Nell'ambito di una vasta operazione a Salt Lake Country, nello Utah, che ha portato l'8 ottobre 2019 all'arresto di due uomini facenti parte, secondo la polizia, di una vasta organizzazione a livello nazionale di vendita di droga a livello illegale che ricomprendeva anche l'immissione nel mercato nero di ricariche al Thc modificato per sigarette elettroniche un'altro maxi arresto è avvenuto pochi giorni fa.

Ben 22 persone sono state arrestate, complessivamente, dopo la lunga indagine della polizia metropolitana dello Utah, a Salt Lake Country, che ha portato al sequestro di migliaia di ricariche illegali al THC. 

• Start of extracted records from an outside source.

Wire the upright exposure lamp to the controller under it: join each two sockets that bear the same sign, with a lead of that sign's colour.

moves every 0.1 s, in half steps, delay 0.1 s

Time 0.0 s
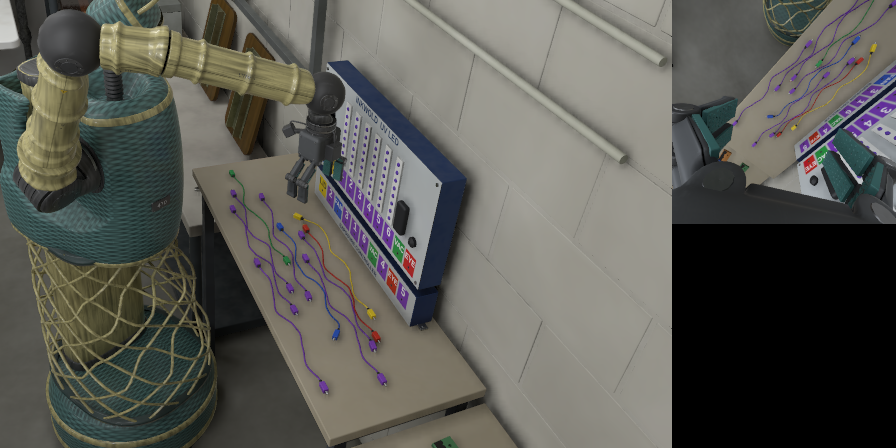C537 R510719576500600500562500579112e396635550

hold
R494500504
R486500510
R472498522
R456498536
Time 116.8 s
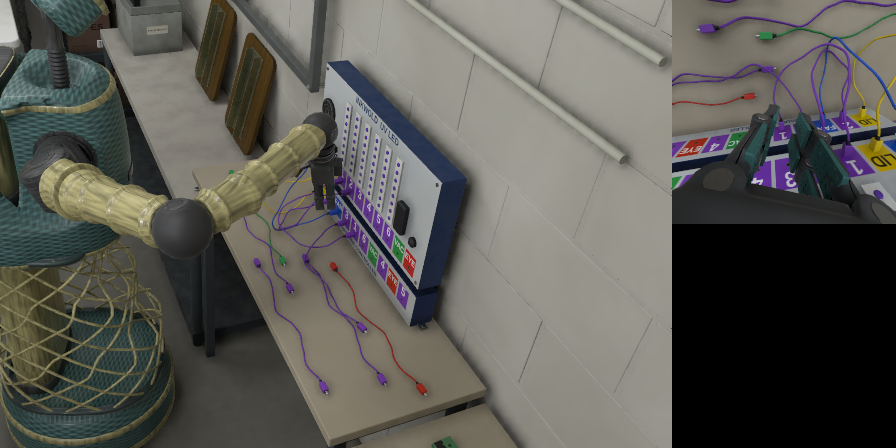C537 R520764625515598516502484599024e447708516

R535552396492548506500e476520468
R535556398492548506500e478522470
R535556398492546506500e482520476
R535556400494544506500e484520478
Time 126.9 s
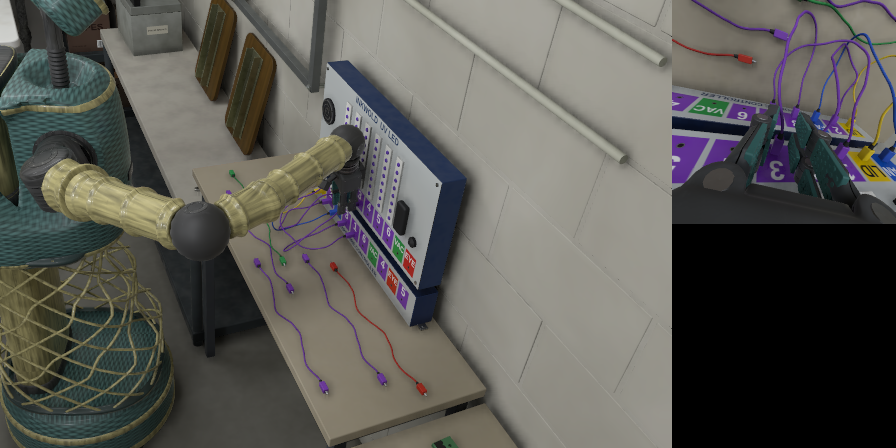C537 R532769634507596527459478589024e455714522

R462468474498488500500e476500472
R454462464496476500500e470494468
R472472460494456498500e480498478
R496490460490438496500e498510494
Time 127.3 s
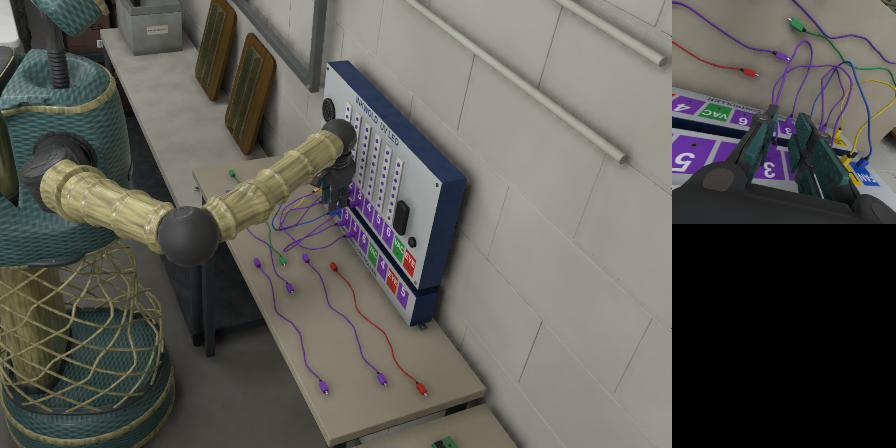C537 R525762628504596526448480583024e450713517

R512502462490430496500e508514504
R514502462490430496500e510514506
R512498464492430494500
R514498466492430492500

La banda (BSLC) è fortemente coinvolta nella distribuzione di droghe. Comprano narcotici da altre due bande (950 Piru e 700 Block Bloods) e li vendono per strada nel mercato nero. La BSLC è attiva nei comuni di  Kearns, Midvale, Millcreek, SLC, Sandy e West Jordan, secondo quanto dichiarato dalle indagini.

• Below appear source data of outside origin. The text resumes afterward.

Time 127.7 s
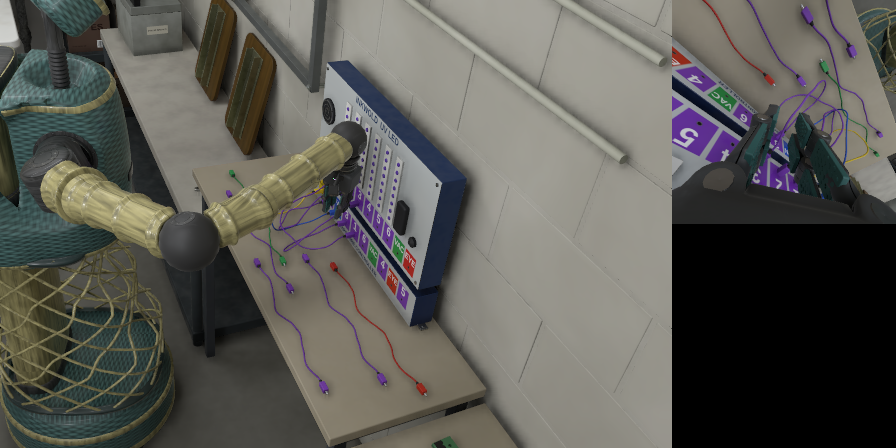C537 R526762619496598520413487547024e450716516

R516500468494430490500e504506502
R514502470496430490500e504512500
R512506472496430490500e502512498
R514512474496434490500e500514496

L'arresto di ulteriori 6 persone, nell'ultima settimana (in foto), Axel Jose Pineda-Mondragon, Christopher Garcia-Medina, Edgar Acosta, Edwin Urzua, Jose Aguilar (che gestiva il traffico su Facebook interfacciandosi con altri membri) e Jose Vidal (il principale fornitore di droga), ha portato a pensare che il mercato della droga illegale rilegata nella cartucce per sigarette elettroniche sia uscita dai range standard dello spaccio utilizzando canali che normalmente non vengono rilevati come ufficiali.